L’interruzione farmacologica è possibile entro i primi 49 giorni dal concepimento. Tra la visita preliminare, la somministrazione in day hospital della prima pasticca che induce il distacco del feto dall’utero, dopo due giorni l’assunzione del secondo principio attivo che provoca le contrazioni, e l’ecografia dopo una settimana si tratta di quattro accessi ospedalieri complessivi.
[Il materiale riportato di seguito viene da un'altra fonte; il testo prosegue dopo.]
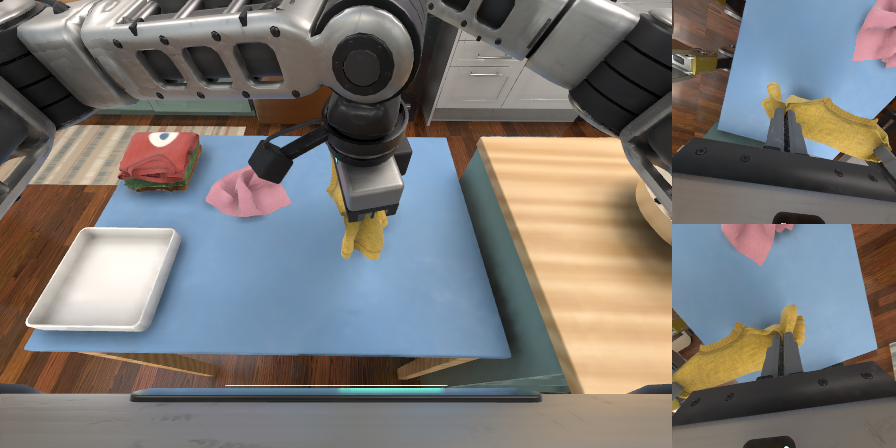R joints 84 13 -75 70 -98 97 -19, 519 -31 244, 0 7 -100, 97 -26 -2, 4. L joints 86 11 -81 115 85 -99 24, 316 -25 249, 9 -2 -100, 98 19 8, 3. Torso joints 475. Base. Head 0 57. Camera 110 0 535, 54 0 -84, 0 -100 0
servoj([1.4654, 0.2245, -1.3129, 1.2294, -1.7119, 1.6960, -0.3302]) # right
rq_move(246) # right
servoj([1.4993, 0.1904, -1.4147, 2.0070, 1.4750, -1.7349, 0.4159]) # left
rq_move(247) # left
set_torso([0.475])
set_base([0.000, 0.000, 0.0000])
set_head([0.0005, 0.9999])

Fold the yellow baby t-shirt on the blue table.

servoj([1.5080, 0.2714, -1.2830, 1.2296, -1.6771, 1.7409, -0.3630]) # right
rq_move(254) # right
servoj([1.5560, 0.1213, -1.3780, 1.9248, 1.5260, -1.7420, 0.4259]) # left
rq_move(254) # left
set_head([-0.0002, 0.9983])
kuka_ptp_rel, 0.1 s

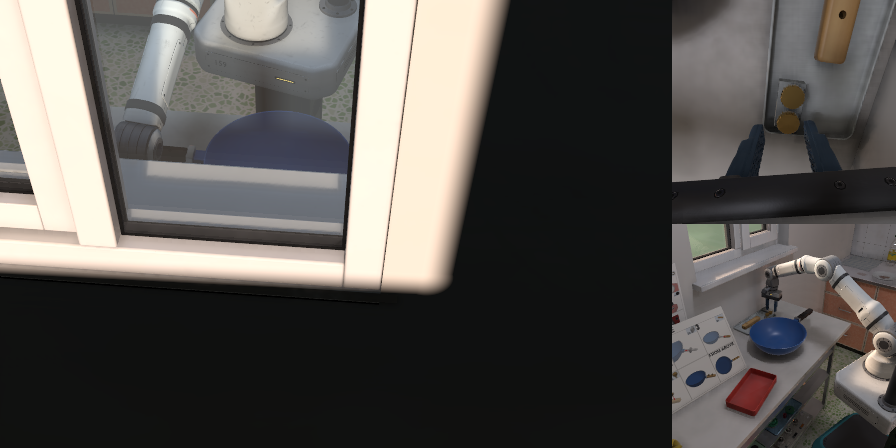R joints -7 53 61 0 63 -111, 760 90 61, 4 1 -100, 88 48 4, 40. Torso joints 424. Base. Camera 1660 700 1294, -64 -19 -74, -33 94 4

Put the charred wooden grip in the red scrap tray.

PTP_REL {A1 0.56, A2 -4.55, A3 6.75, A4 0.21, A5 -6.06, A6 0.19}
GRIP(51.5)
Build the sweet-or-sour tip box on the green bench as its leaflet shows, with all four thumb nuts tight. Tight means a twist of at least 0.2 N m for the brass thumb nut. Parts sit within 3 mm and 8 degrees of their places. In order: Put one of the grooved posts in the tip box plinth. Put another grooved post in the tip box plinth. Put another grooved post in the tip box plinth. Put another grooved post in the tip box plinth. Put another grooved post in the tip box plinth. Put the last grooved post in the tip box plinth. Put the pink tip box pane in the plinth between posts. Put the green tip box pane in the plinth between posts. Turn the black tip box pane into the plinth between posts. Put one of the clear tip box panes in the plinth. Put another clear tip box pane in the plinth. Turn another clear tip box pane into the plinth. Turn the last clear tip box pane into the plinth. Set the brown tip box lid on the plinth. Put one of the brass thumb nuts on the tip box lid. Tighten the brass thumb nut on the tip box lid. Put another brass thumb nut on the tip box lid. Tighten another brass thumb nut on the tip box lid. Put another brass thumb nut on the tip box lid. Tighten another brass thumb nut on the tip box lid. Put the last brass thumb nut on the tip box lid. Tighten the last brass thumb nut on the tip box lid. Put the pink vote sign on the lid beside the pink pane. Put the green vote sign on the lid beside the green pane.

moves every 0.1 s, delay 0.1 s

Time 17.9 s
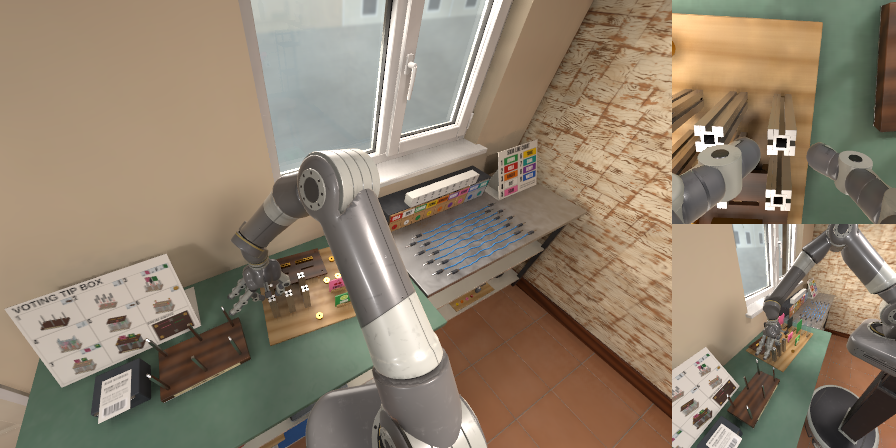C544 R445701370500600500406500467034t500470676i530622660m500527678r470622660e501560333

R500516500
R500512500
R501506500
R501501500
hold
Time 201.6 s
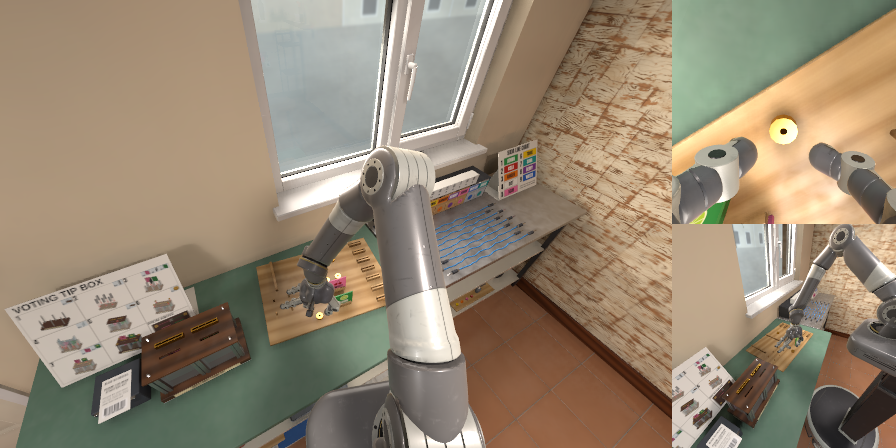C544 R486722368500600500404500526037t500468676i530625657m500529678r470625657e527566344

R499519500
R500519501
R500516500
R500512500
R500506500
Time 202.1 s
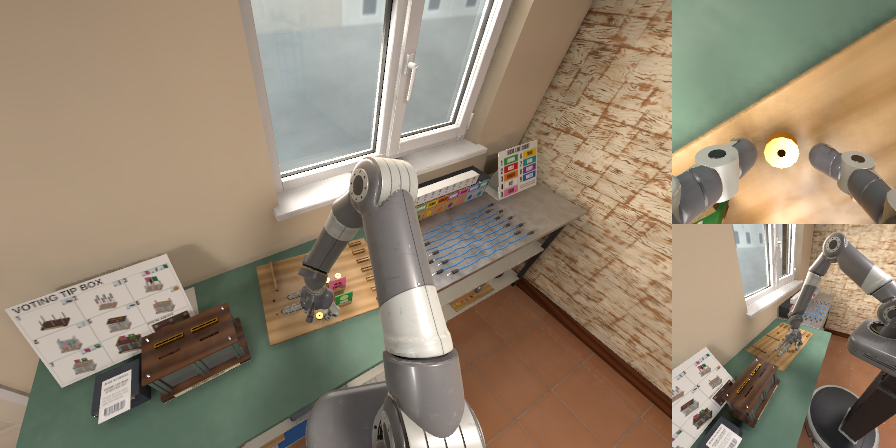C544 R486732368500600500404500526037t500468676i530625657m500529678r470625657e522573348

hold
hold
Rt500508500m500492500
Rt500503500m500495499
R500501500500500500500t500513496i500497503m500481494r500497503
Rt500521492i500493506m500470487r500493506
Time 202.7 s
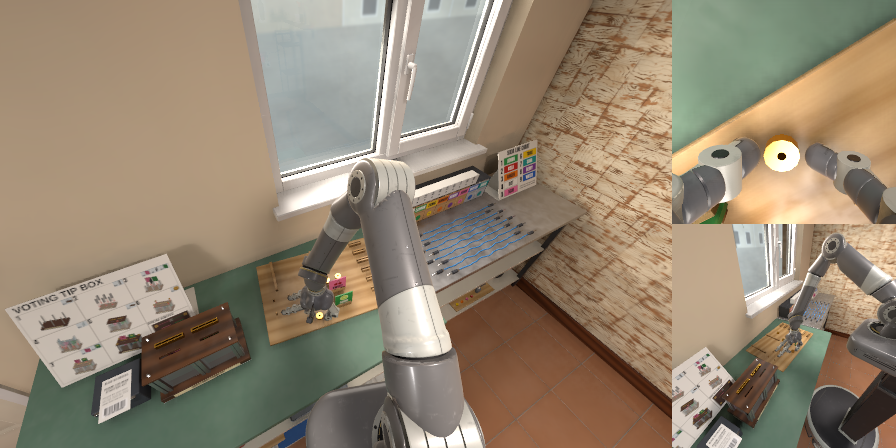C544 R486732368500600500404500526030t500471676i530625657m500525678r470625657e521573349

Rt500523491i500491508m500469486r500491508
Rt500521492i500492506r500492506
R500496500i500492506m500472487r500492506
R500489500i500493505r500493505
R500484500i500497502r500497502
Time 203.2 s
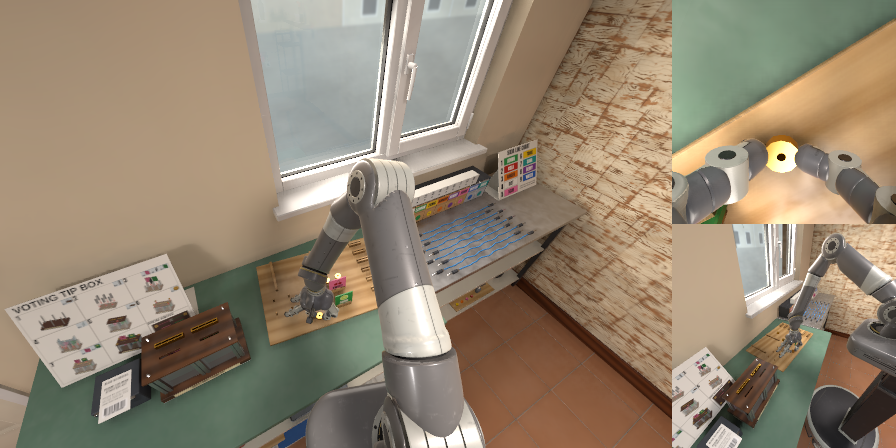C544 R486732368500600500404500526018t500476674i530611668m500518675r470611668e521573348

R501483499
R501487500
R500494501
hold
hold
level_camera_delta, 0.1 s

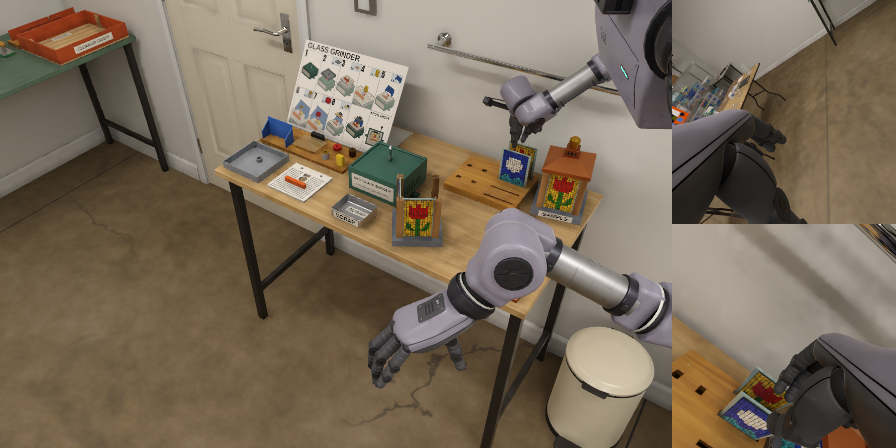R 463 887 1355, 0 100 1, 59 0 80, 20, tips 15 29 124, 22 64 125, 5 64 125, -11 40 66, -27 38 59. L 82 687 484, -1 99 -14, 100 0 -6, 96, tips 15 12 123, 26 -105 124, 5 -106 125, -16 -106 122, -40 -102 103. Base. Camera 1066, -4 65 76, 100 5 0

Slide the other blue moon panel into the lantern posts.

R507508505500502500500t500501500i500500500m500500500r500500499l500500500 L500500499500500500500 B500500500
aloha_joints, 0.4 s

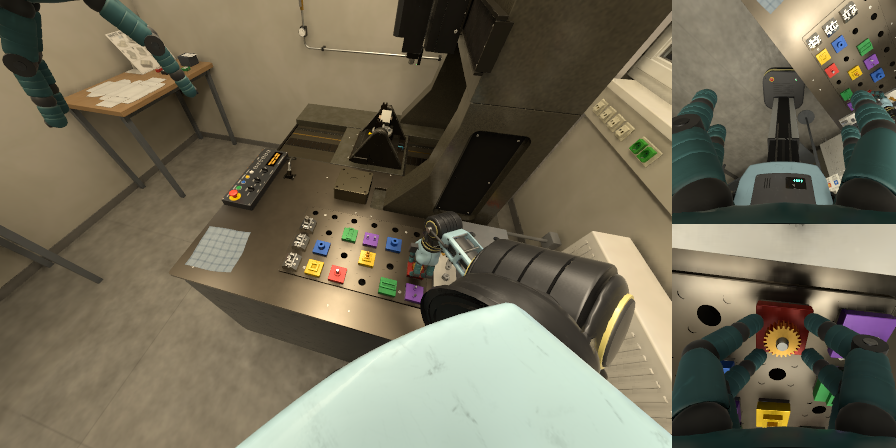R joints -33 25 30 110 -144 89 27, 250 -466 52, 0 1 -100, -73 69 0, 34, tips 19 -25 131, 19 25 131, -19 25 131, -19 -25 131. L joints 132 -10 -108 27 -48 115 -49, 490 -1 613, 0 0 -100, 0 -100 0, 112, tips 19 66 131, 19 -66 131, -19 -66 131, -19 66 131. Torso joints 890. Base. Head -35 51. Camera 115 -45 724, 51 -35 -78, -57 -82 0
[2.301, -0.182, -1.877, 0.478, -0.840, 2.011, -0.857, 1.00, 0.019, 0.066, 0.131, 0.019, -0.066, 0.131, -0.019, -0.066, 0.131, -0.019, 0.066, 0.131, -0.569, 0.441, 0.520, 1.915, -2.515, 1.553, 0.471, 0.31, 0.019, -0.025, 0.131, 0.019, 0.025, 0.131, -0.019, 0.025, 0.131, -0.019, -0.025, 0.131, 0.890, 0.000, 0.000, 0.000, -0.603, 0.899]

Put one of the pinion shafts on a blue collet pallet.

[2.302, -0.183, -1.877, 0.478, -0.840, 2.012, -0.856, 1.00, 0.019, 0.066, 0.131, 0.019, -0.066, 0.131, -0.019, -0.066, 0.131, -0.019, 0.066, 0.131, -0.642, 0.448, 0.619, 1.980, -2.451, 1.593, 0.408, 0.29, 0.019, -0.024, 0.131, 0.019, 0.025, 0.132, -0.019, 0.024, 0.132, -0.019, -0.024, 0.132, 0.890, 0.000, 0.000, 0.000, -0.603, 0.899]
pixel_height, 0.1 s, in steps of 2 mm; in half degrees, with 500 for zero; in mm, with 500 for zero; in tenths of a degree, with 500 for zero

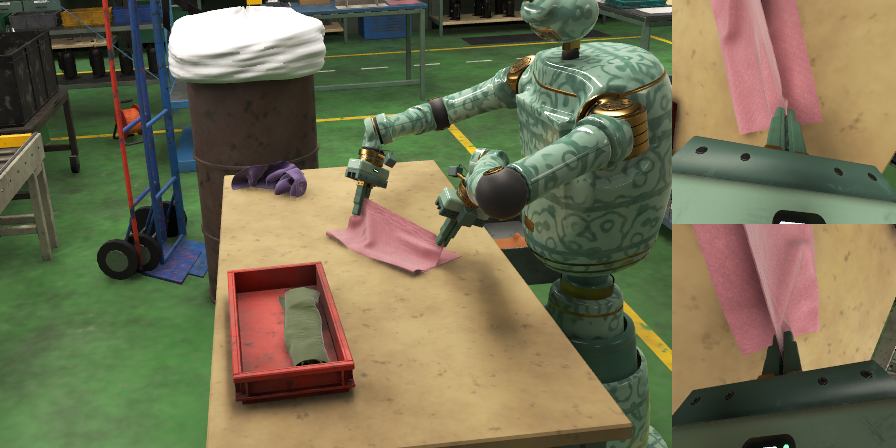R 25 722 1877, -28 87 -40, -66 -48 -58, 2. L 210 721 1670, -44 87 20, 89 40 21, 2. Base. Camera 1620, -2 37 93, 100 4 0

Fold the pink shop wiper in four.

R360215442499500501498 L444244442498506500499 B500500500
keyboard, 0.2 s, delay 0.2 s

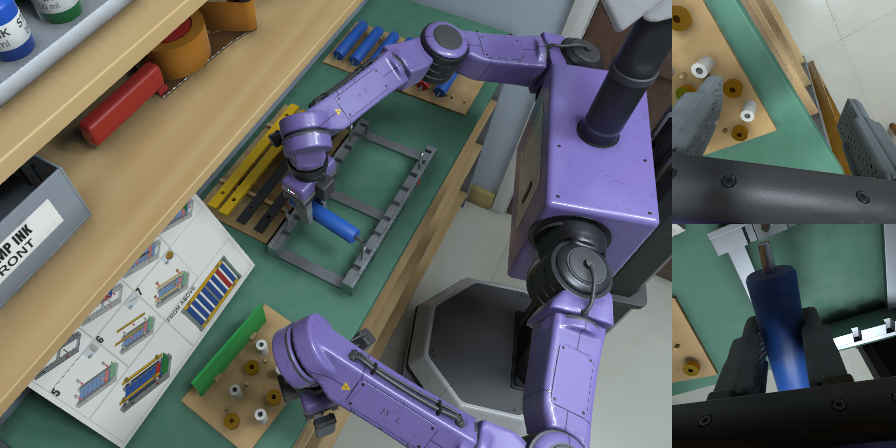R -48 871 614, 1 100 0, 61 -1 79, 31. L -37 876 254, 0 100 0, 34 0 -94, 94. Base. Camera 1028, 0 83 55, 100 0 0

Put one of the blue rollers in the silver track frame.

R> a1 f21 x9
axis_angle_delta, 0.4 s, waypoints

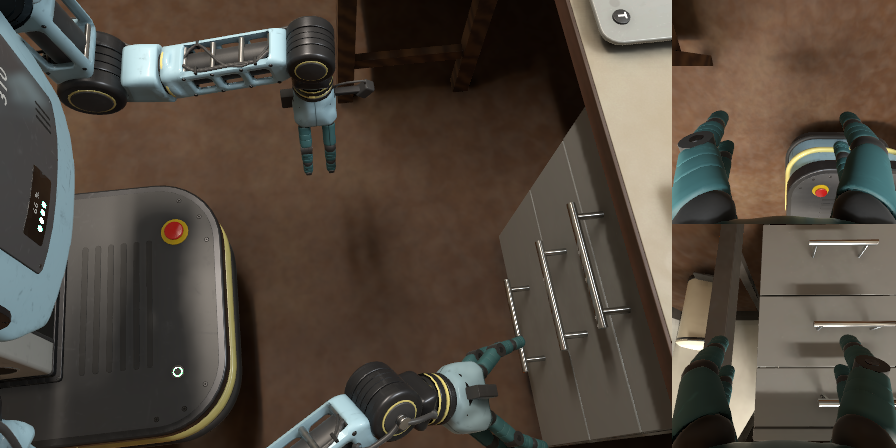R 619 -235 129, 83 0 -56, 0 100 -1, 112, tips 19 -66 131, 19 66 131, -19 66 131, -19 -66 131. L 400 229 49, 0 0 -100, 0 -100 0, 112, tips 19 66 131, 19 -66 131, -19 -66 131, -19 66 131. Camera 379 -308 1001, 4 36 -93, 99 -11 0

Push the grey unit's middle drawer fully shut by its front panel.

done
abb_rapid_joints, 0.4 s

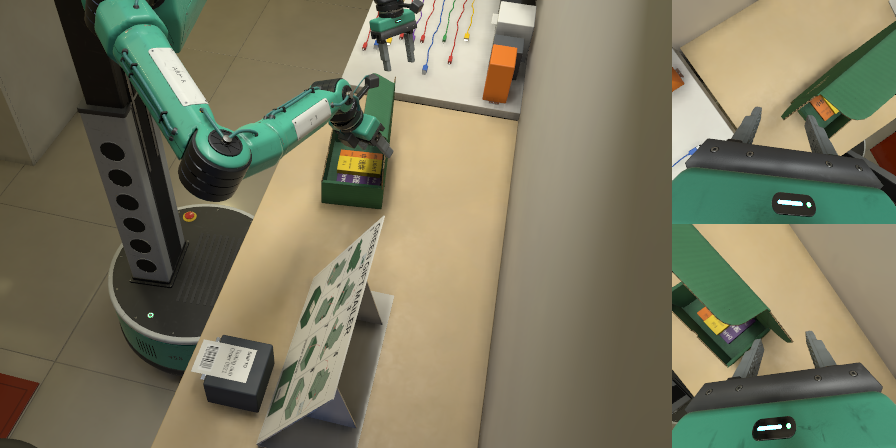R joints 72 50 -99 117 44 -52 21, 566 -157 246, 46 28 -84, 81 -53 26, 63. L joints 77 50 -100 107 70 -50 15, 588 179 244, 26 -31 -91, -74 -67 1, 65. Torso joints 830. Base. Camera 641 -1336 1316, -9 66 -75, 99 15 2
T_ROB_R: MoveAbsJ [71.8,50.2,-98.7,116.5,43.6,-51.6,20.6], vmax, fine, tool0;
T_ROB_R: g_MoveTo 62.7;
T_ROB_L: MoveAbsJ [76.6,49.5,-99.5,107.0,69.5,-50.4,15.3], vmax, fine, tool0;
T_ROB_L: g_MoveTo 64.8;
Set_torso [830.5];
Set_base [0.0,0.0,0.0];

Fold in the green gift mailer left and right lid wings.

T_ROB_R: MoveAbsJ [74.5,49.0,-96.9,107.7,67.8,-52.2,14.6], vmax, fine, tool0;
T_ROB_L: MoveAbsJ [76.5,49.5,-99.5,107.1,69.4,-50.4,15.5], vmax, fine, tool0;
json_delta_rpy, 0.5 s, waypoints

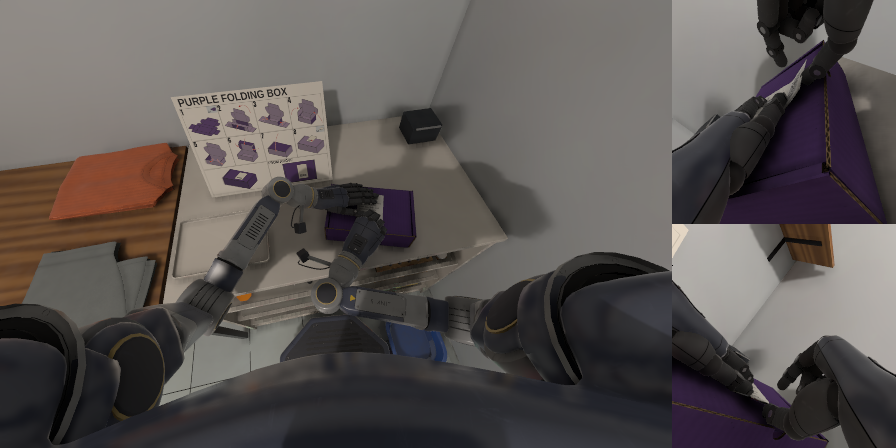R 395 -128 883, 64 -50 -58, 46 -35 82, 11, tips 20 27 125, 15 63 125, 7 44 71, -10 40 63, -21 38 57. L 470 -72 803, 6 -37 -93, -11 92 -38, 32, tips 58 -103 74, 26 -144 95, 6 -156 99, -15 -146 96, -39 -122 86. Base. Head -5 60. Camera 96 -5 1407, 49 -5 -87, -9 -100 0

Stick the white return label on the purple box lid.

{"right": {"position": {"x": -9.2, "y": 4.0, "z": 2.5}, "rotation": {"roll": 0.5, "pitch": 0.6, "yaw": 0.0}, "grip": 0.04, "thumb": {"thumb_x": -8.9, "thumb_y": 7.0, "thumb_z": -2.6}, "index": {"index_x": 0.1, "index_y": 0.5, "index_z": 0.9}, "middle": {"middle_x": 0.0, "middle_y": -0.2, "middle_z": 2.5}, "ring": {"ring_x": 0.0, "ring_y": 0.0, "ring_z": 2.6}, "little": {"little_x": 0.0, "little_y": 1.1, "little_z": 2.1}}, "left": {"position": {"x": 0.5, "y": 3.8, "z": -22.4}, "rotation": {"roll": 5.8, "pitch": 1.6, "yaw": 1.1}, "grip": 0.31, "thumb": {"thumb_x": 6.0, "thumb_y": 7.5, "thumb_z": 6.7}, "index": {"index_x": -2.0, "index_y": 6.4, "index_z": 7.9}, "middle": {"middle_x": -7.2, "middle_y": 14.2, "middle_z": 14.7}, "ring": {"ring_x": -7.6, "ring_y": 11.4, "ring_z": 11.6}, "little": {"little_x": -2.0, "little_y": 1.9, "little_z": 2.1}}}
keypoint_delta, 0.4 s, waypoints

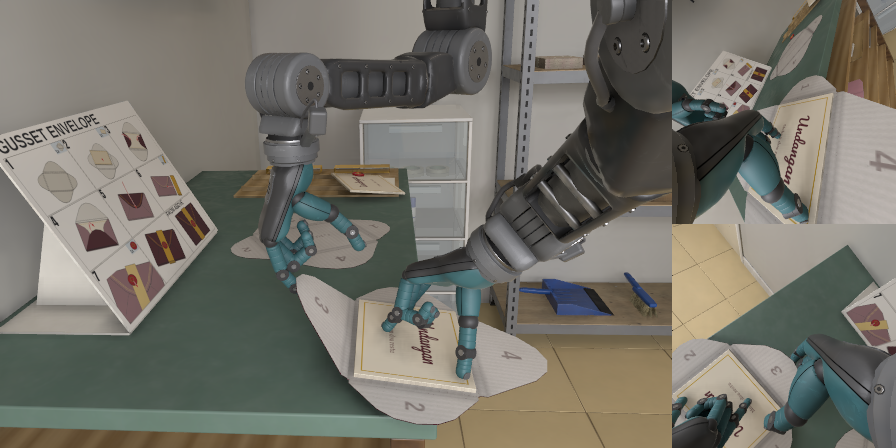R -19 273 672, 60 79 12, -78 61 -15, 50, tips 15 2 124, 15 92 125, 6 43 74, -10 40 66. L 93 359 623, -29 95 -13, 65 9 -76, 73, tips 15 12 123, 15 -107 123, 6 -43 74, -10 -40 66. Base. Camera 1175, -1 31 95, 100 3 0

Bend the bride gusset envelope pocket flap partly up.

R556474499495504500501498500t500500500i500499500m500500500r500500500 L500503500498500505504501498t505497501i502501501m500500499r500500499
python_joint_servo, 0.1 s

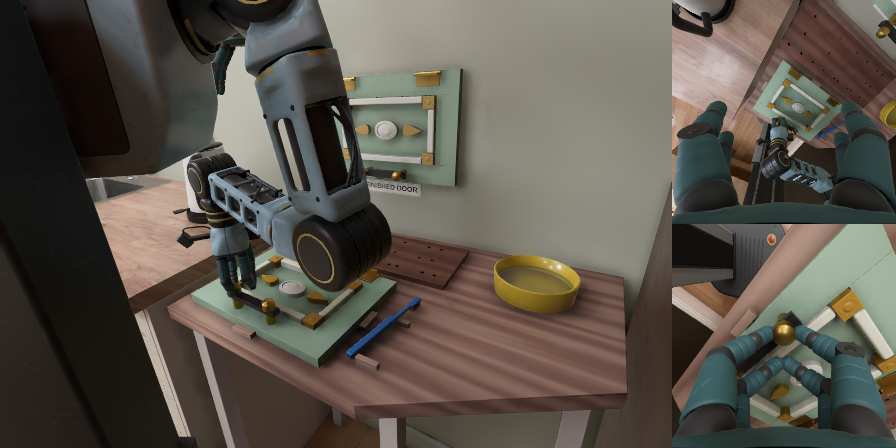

Che in provincia di Perugia non puoi fare. Assieme alla legge 194 del ’78, il consultorio è l’unica porta aperta per le donne: un luogo che non ti giudica, che ti informa, che ti consiglia, che ti assiste dal punto di vista medico. Quelle isole nel deserto sempre più all’osso, alle prese con carenze di personale: dei 12 consultori perugini ne rimangono attivi sei, degli otto medici a settembre ne resteranno 2 e mezzo. Perché chi va in pensione non viene reintegrato ma chi lavora si fa in quattro.

Come la dottoressa Marina Toschi. “Con 35 anni in un consultorio ne vedi tante: vedi le bambine che hai fatto nascere avere dei figli. Vedi uomini piangere di fronte a una donna che non vuole tenere quel figlio che sente estraneo. Vedi ragazze adolescenti che sfidano i genitori con un figlio venuto troppo presto. Vedi donne che mettono al mondo figli generati nella violenza delle mura domestiche. Ve di ragazze nigeriane arrivate in Italia su un barcone e buttate sulla strada a Perugia per prostituirsi”. L’ultima vittima della tratta è arrivata da lei solo pochi giorni fa: “Sono di cinque settimane, mi ha detto – racconta la ginecologa Era di cinque mesi, ormai devi tenere tuo figlio, le ho spiegato. Lei mi ha risposto che il suo fidanzato non ne ha bisogno”.